I set up this test using two sets of four samples:
1 – The first sample remained dry and undyed as a comparison.
2 – The second sample was dyed, but was not soaked or mordanted beforehand.
3 – The third sample was prepared by water soak preparation only.
4 – The fourth sample was prepared using a traditional salt mordant (NaCl).
Two samples were prepared from each. This will allow a comparison from each treatment before and after they dry and one is subsequently washed after several days in order to determine colour-fastness of this berry’s properties.
This procedure allowed me to compare later on as a base-line comparison of the simplest sort.
Haskap is a newly cultivated berry that found its way to North America in the 1990’s and is now being intensively bred and selected for at the University of Saskatchewan. Haskap is the name applied to a superior selection of genotypes of Lonicera caerulea. These plants are commonly known as edible blue honeysuckles, and also have been marketed using the name of Honeyberries. Their berries come from flowers that can withstand a -7C freeze and still produce fruit, and the plant is still viable after winter temperatures drop below -40C. It is truly a northern plant and modern plant origins can be traced to Siberia, the Kamchakta peninsula, and the northern island of Japan. The berry’s meat itself is coloured a deep, rich burgundy; it stains anything with which it comes into contact a bluish-purple. The stain can be removed by citric acid. Otherwise it is very difficult to remove. I can find no reference to its use as a cloth dye using a simple internet search. We currently have almost 3,000 plants in our orchard, parts of which are just now coming into full production.
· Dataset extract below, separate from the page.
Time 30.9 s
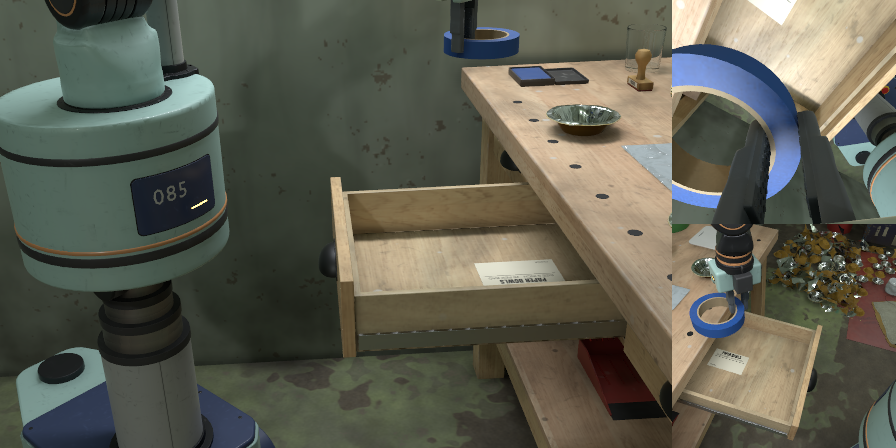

Since aluminum and iron can affect the the dying process (serving as mordants themselves), all utensils and pots used were made out of stainless steel.
The salt mordant (fixative) consisted of 1/16 cup of salt to 1 cup of water (1/2 cup of salt to 8 cups of water for larger batches).
The dye itself consisted of 1 cup of berries to 2 cups of water. This was brought to a boil, the berries crushed, the mix simmered for an hour with the lid on, and then strained.
The third and fourth batches of fibre were simmered for an hour before being dyed. The third batch was simmered in water alone; the fourth batch was simmered in the salt mordant.
All were then simmered in their own respective stainless steel pots with strained dye, again with devoted utensils.
These were then set out to dry.
Tomorrow I will wash one piece of each lot and see if the dye remains fast or not. These will serve as a baseline for future dyeing, particularly in relationship to mordants such as alum (potassium aluminum sulfate KAl(SO4)2·12H2O).